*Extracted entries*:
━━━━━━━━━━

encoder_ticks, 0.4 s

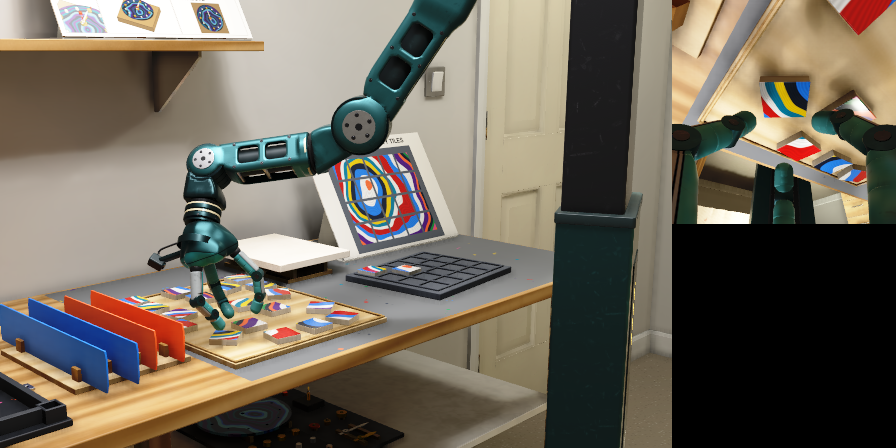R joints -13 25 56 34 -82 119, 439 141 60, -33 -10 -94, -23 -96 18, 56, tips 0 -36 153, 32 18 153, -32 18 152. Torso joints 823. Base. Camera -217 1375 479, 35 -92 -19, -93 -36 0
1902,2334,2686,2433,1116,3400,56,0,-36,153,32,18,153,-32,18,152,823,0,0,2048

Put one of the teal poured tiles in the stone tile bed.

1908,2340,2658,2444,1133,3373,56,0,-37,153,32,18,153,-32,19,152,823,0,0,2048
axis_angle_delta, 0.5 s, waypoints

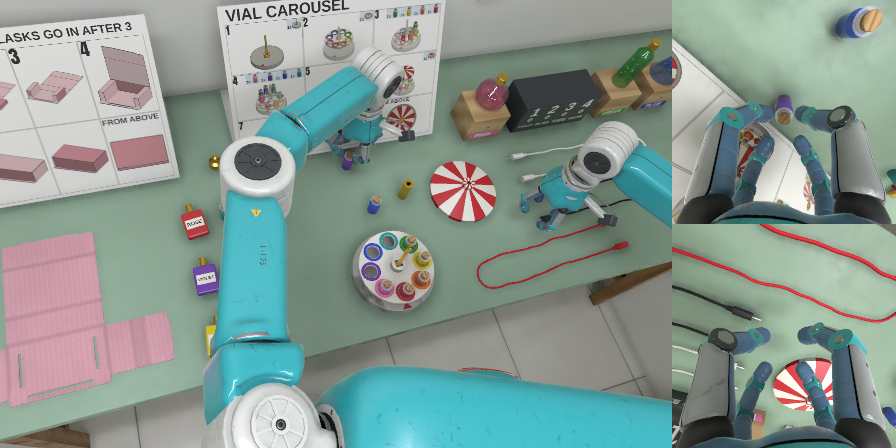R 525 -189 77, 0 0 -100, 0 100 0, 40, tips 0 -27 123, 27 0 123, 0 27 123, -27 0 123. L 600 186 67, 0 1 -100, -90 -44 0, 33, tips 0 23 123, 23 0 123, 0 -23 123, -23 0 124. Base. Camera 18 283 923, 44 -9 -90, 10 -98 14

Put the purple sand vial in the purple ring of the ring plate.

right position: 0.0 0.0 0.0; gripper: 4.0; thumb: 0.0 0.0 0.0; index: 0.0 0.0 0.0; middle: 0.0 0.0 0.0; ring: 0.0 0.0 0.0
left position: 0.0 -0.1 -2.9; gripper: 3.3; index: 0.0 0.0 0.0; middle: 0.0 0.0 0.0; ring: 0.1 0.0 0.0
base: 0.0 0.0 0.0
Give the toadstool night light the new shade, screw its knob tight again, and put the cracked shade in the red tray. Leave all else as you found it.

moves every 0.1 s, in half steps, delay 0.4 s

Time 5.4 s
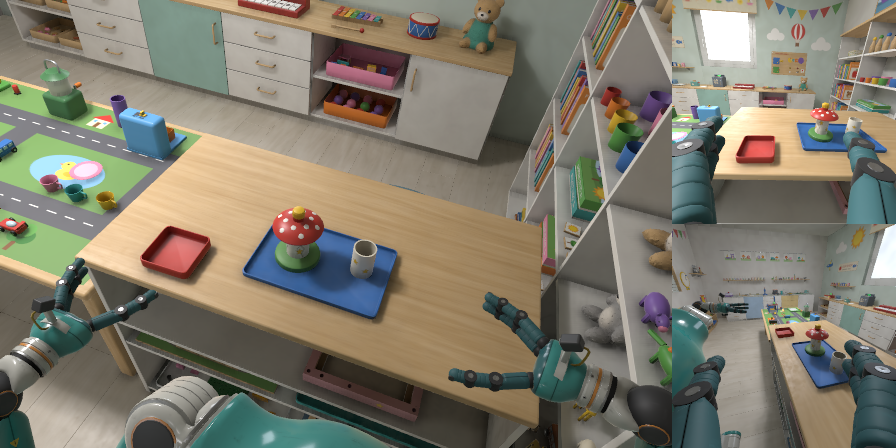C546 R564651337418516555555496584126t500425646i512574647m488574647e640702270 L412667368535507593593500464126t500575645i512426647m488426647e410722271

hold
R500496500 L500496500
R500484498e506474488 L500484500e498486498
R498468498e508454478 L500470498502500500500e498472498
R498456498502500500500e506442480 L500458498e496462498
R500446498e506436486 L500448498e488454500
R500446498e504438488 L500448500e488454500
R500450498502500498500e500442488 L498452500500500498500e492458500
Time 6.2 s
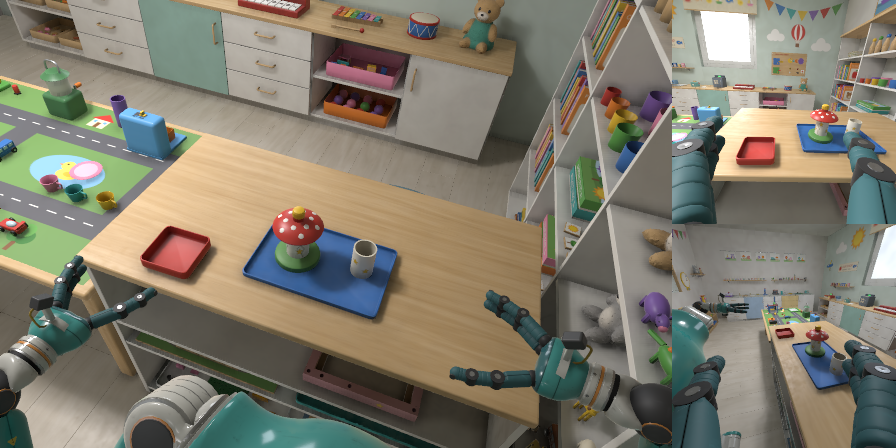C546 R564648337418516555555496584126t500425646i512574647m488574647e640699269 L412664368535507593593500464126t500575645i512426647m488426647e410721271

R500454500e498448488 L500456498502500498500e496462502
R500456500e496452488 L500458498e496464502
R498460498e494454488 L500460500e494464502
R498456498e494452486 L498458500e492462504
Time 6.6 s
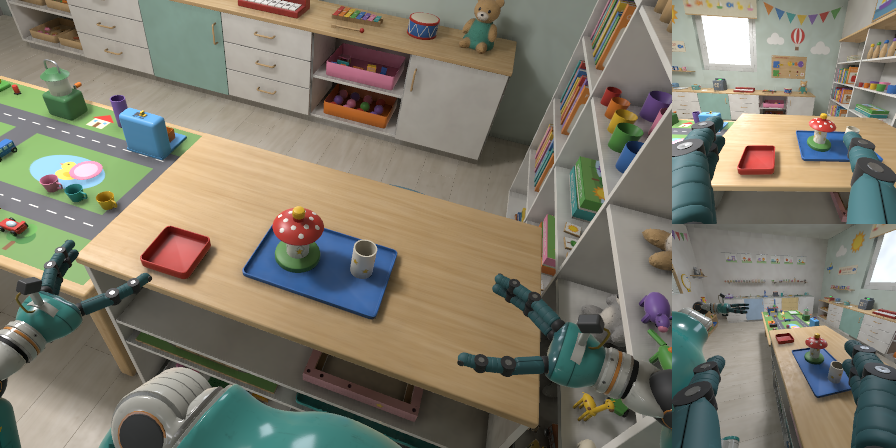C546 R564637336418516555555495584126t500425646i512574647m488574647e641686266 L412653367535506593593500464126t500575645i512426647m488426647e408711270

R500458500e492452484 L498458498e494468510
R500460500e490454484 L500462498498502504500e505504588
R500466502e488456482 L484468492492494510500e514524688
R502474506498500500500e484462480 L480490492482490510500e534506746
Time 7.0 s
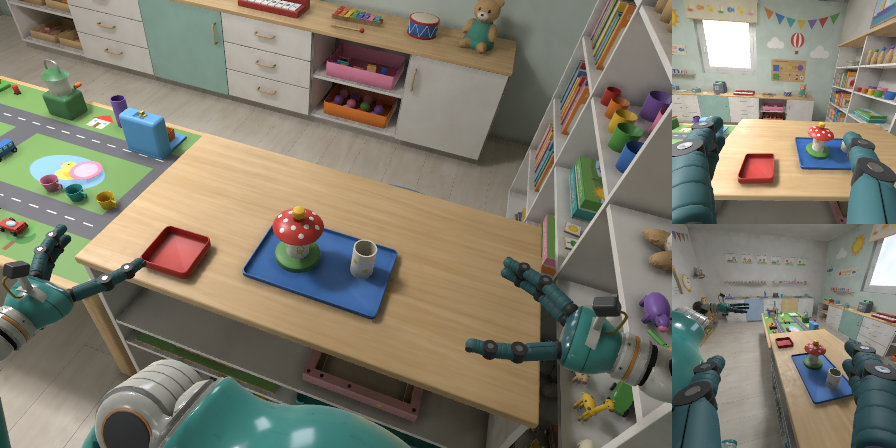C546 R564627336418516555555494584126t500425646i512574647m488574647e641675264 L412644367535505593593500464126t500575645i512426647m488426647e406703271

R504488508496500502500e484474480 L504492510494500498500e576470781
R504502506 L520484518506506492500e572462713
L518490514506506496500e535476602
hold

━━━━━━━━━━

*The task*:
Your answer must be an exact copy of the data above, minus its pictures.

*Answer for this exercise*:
encoder_ticks, 0.4 s

R joints -13 25 56 34 -82 119, 439 141 60, -33 -10 -94, -23 -96 18, 56, tips 0 -36 153, 32 18 153, -32 18 152. Torso joints 823. Base. Camera -217 1375 479, 35 -92 -19, -93 -36 0
1902,2334,2686,2433,1116,3400,56,0,-36,153,32,18,153,-32,18,152,823,0,0,2048

Put one of the teal poured tiles in the stone tile bed.

1908,2340,2658,2444,1133,3373,56,0,-37,153,32,18,153,-32,19,152,823,0,0,2048
axis_angle_delta, 0.5 s, waypoints

R 525 -189 77, 0 0 -100, 0 100 0, 40, tips 0 -27 123, 27 0 123, 0 27 123, -27 0 123. L 600 186 67, 0 1 -100, -90 -44 0, 33, tips 0 23 123, 23 0 123, 0 -23 123, -23 0 124. Base. Camera 18 283 923, 44 -9 -90, 10 -98 14

Put the purple sand vial in the purple ring of the ring plate.

right position: 0.0 0.0 0.0; gripper: 4.0; thumb: 0.0 0.0 0.0; index: 0.0 0.0 0.0; middle: 0.0 0.0 0.0; ring: 0.0 0.0 0.0
left position: 0.0 -0.1 -2.9; gripper: 3.3; index: 0.0 0.0 0.0; middle: 0.0 0.0 0.0; ring: 0.1 0.0 0.0
base: 0.0 0.0 0.0
Give the toadstool night light the new shade, screw its knob tight again, and put the cracked shade in the red tray. Leave all else as you found it.

moves every 0.1 s, in half steps, delay 0.4 s

Time 5.4 s
C546 R564651337418516555555496584126t500425646i512574647m488574647e640702270 L412667368535507593593500464126t500575645i512426647m488426647e410722271

hold
R500496500 L500496500
R500484498e506474488 L500484500e498486498
R498468498e508454478 L500470498502500500500e498472498
R498456498502500500500e506442480 L500458498e496462498
R500446498e506436486 L500448498e488454500
R500446498e504438488 L500448500e488454500
R500450498502500498500e500442488 L498452500500500498500e492458500
Time 6.2 s
C546 R564648337418516555555496584126t500425646i512574647m488574647e640699269 L412664368535507593593500464126t500575645i512426647m488426647e410721271

R500454500e498448488 L500456498502500498500e496462502
R500456500e496452488 L500458498e496464502
R498460498e494454488 L500460500e494464502
R498456498e494452486 L498458500e492462504
Time 6.6 s
C546 R564637336418516555555495584126t500425646i512574647m488574647e641686266 L412653367535506593593500464126t500575645i512426647m488426647e408711270

R500458500e492452484 L498458498e494468510
R500460500e490454484 L500462498498502504500e505504588
R500466502e488456482 L484468492492494510500e514524688
R502474506498500500500e484462480 L480490492482490510500e534506746
Time 7.0 s
C546 R564627336418516555555494584126t500425646i512574647m488574647e641675264 L412644367535505593593500464126t500575645i512426647m488426647e406703271

R504488508496500502500e484474480 L504492510494500498500e576470781
R504502506 L520484518506506492500e572462713
L518490514506506496500e535476602
hold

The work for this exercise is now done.